E’ emerso che un Conto Deposito può rendere fino al 30% in più rispetto ad un fondo pensione. La simulazione, effettuata tra un TFR trattenuto in azienda ed il fondo pensione Cometa dedicato ai metalmeccanici, ha fatto emergere una discrepanza del 25% che rende poco conveniente il fondo. La stessa arriva al 30- 32% se viene calcolata anche la differente tassazione dovuta alla legge di stabilità (comma 621 dell’articolo 1 della legge 23 dicembre 2014 n°190).

Di quanto è aumentata la tassazione dei fondi pensione? Non di poco perché la legge di stabilità 2015 prevede una tassazione al 20%, mentre in passato si trattava dell’11,5%, da questo aumento per ora sono stati esclusi i conti deposito e i titoli pubblici la cui tassazione è al 12,50%.

Secondo i calcoli fatti da Panorama le pensioni integrative alimentate fino ad ora con il TFR hanno un ammontare del 10% più alto rispetto a quelle che potranno essere maturate da ora con la nuova tassazione applicata alla rendita di gestione.
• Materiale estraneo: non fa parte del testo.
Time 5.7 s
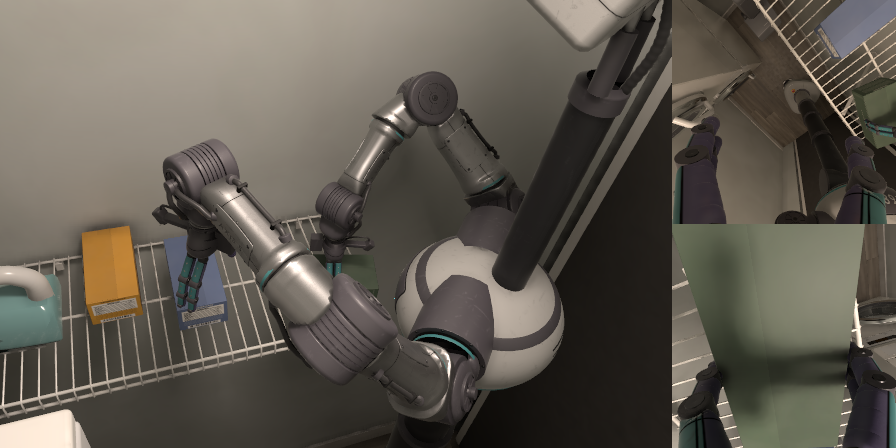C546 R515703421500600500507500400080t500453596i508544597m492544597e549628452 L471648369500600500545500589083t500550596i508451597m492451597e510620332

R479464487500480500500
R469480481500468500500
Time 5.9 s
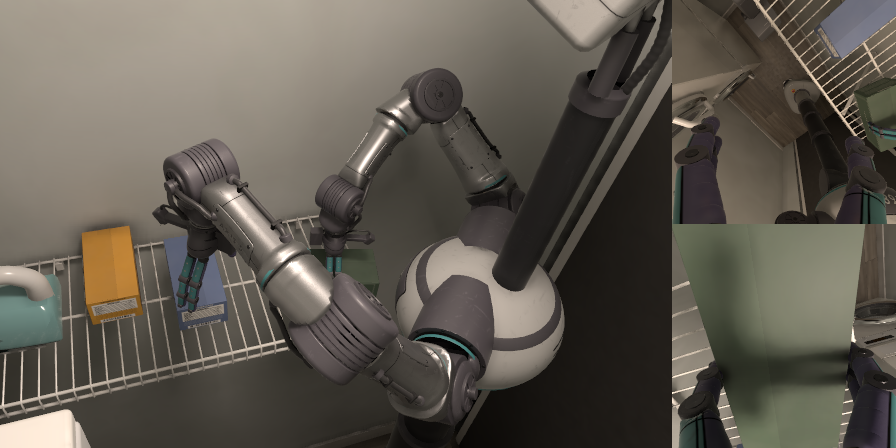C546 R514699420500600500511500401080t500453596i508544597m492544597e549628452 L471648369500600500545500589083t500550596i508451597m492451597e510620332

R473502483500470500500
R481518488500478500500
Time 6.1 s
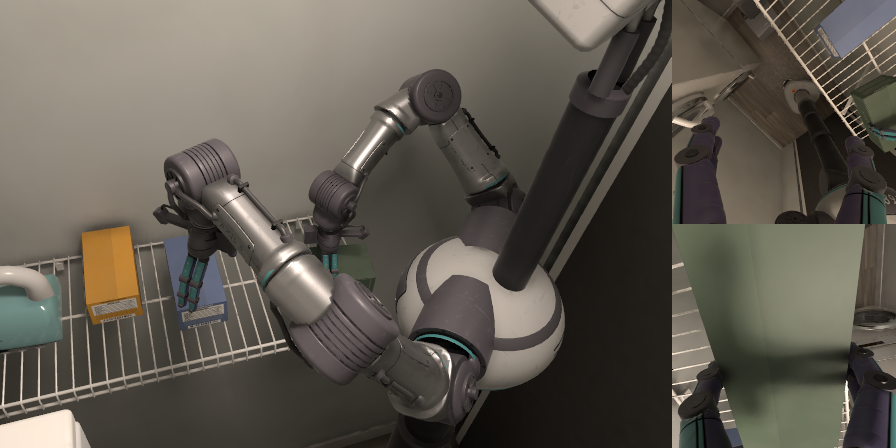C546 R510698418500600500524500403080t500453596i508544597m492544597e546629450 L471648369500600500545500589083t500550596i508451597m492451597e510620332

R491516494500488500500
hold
Una perdita notevole dovuta alla volontà del governo di favorire forme di risparmio alternative ed in particolare l’acquisto di Titoli di Stato e la richiesta di anticipazione del TFR in busta paga per affrontare i debiti contratti ed aumentare i livelli dei consumi, giunti ormai ai minimi.

A ciò deve essere aggiunto che, il comma 624 dell’articolo 1 della legge di stabilità, prevede anche che l’imposta complessiva dovuta con l’aliquota del 20% si applica anche alle rendite finanziarie del 2014. Ciò implica che viene superato il principio della irretroattività dell’imposizione fiscale, contenuto nello Statuto del Contribuente, adottato con legge ordinaria e quindi modificabile da altra legge ordinaria temporalmente successiva.